NULL ---------------------
NULL
2LKDEADLOCKTHR Thread "pool-20-thread-121" (0x0000000003EB5200)
3LKDEADLOCKWTR is waiting for:
4LKDEADLOCKOBJ java/util/concurrent/locks/ReentrantLock$NonfairSync@0x00000004A24171F8
3LKDEADLOCKOWN which is owned by:
2LKDEADLOCKTHR Thread "pool-3-thread-1" (0x0000000001320A00)
3LKDEADLOCKWTR which is waiting for:
4LKDEADLOCKMON sys_mon_t:0x000078DC6870B7C8 infl_mon_t: 0x000078DC6870B848:
4LKDEADLOCKOBJ java/util/concurrent/ConcurrentHashMap$Node@0x0000000526F17390
3LKDEADLOCKOWN which is owned by:
2LKDEADLOCKTHR Thread "pool-20-thread-121" (0x0000000003EB5200)
@pshipton that was in the first dump files I sent, those were incorrect as there was a potential deadlock in the code. In the next mail I have sent a drive link where the above deadlock is removed and highlights the actual issue instead.
Suggest to open a Sales Force case here : https://w3.ibm.com/w3publisher/ibm_runtime_technologies/support/reporting-java-issues
The following link explains how to collect MustGather data:
https://www.ibm.com/support/pages/mustgather-read-first-runtimes-java-technology
@anuragagarwal561994 Anurag Agarwal
I don't see anything obviously wrong. Have you tried a profiler to see what it's doing?
Thats what the thing is, the JVM becomes so slow that nothing really works like jstack or jmap so it is strange and hardly visible and happens on random machines.
Are you entitled to any IBM support?
No we don't have that, we are just using it as a open source project.
See the IBM information about the diagnostic data to collect. Perhaps something in the list will provide some clues about the problem. If we can't figure it out and you are able to provide to me everything in the list, I can try to get help from IBM support on your behalf, based on the theory there is a problem with OpenJ9 that we want to find and fix.
https://www.ibm.com/support/pages/mustgather-setup-hang-or-performance-problems-linux https://www.ibm.com/support/pages/mustgather-gathering-data-hang-or-performance-problems-linux
We have a tomcat server running inside openj9 and at the pod startup a lot of request starts coming to it.
Since there is no cache or connections initially made the latency is higher and there are few contentions at start, all the connection queue and accept queue starts filling up.
Sometimes everything stabilises after few seconds or otherwise the JVM hangs up. When I say JVM hangs up it means that even when the system is supposed to be stabilised JVM has become so slow that any new request that I make to this application completes in more than 3-5 minutes.
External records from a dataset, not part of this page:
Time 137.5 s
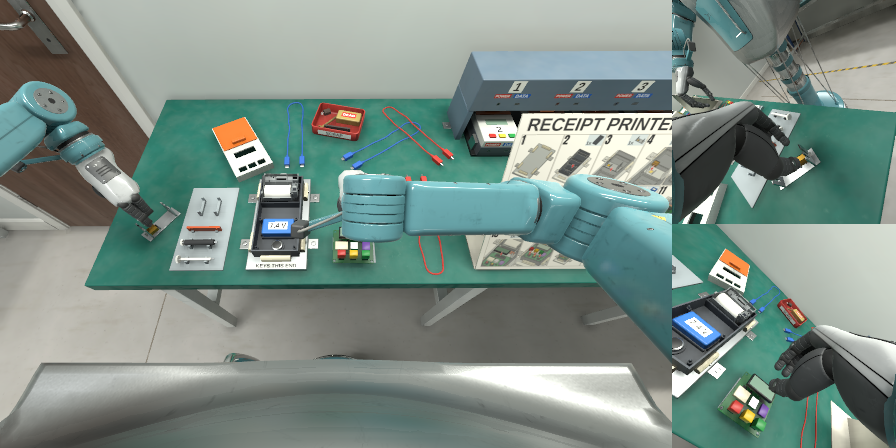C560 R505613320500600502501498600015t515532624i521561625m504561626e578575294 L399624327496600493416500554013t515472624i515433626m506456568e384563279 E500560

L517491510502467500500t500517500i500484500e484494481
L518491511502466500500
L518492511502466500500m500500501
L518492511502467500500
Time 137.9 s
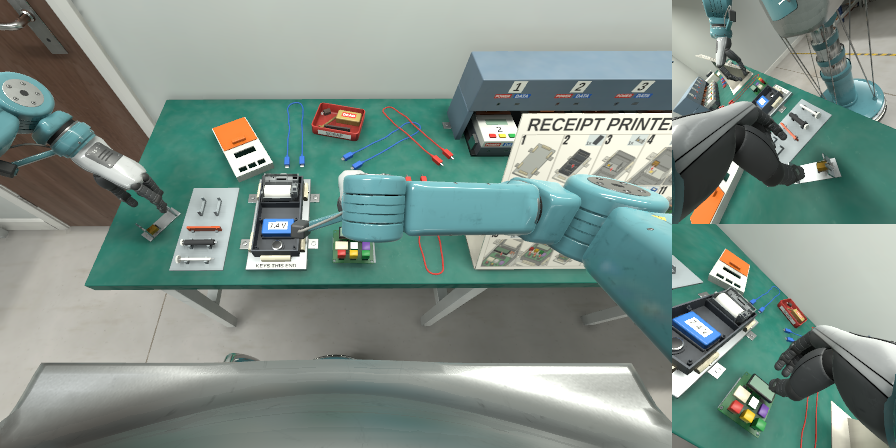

We initially suspected this to be an issue with thread pools or tomcat first so we started using another port and then tried with a different side running parallel to tomcat in the jvm process but everything is stuck.
So we tried taking the thread dump using jstack and this is stuck as well for close to 5-10 minutes. Any other command like jmap is also not working and taking time.
Then we tried using kill -3 to take the java core dump and it works instantly and yields thread dump and other useful information but we can tried investigating it and didn't see anything wrong with the application itself.
We tried take multiple dumps at minute apart and also tried keeping the pod like this for more than 2-3 hours but it never recovers.
We suspected wither OS or JVM to be having an issue here, so we tried to use HotSpot JVM and the issue never happens even after trying multiple times. Even the initial warmup is much faster, so we suspect some issue with OpenJ9 JVM.
We are using the latest java 17.0.8 and openj9 version 0.40.0.
Although we don't know which version actually led to these issues since we regularly use the updated version and the issue has been there from a long time just that we had started investigating now.
The oldest version we tried is 17.0.4 I have to check again what is the openj9 version in it.